Introduction
When we start to study microservices, many different concepts, patterns, protocols, and tools are presented to us, like Messaging, AMQP, RabbitMQ, Event-sourcing, gRPC, CQRS, and many others. Among so many different words, there is one that always caught my attention and I always wanted to start studying it, the Apache Kafka.
The problem is that people always have a misunderstanding about what Kafka really is and is very common to see people talking about it like it as if it were just another messaging system. In fact, you can do that, but use Kafka only for that may be a waste of resources.

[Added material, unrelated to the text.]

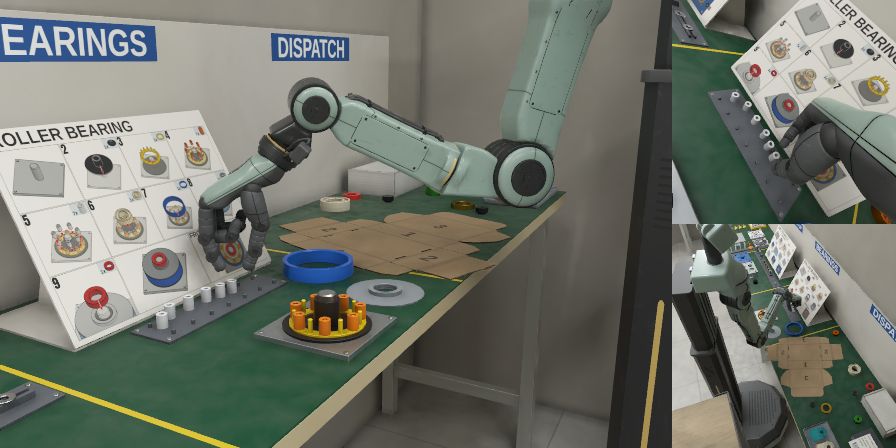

For that, my goal with this article is to explain how Kafka works and why you may need to use it in your projects. I’ll start presenting the principal concepts, explain why it’s not just a messaging system, I hope that it may help people that are entering this world, as I’m.
What is Apache Kafka?
If you enter the Kafka website, you’ll find the definition of it right on the first page:
A distributed streaming platform
What is an “A distributed streaming platform”? First, we need to define what is a stream. For that, I have a definition that made me really understand it: Streams are just infinite data, data that never end. It just keeping arriving, and you can process it in real-time.

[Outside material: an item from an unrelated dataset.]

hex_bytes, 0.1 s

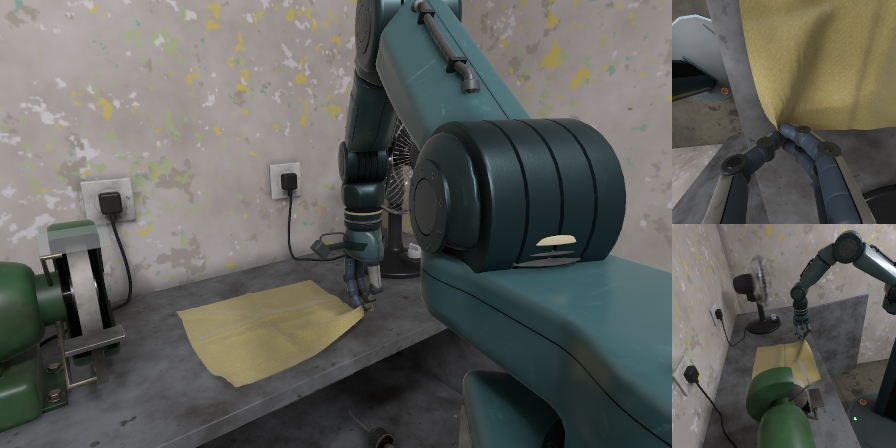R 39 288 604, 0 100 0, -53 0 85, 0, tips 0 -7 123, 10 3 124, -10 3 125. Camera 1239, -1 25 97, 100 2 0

And distributed? Distributed means that Kafka works in a cluster, each node in the cluster is called Broker. Those brokers are just servers executing a copy of apache Kafka.
So, basically, Kafka is a set of machines working together to be able to handle and process real-time infinite data.
His distributed architecture is one of the reasons that made Kafka so popular. The Brokers is what makes it so resilient, reliable, scalable, and fault-tolerant. That’s why Kafka is so performer and secure.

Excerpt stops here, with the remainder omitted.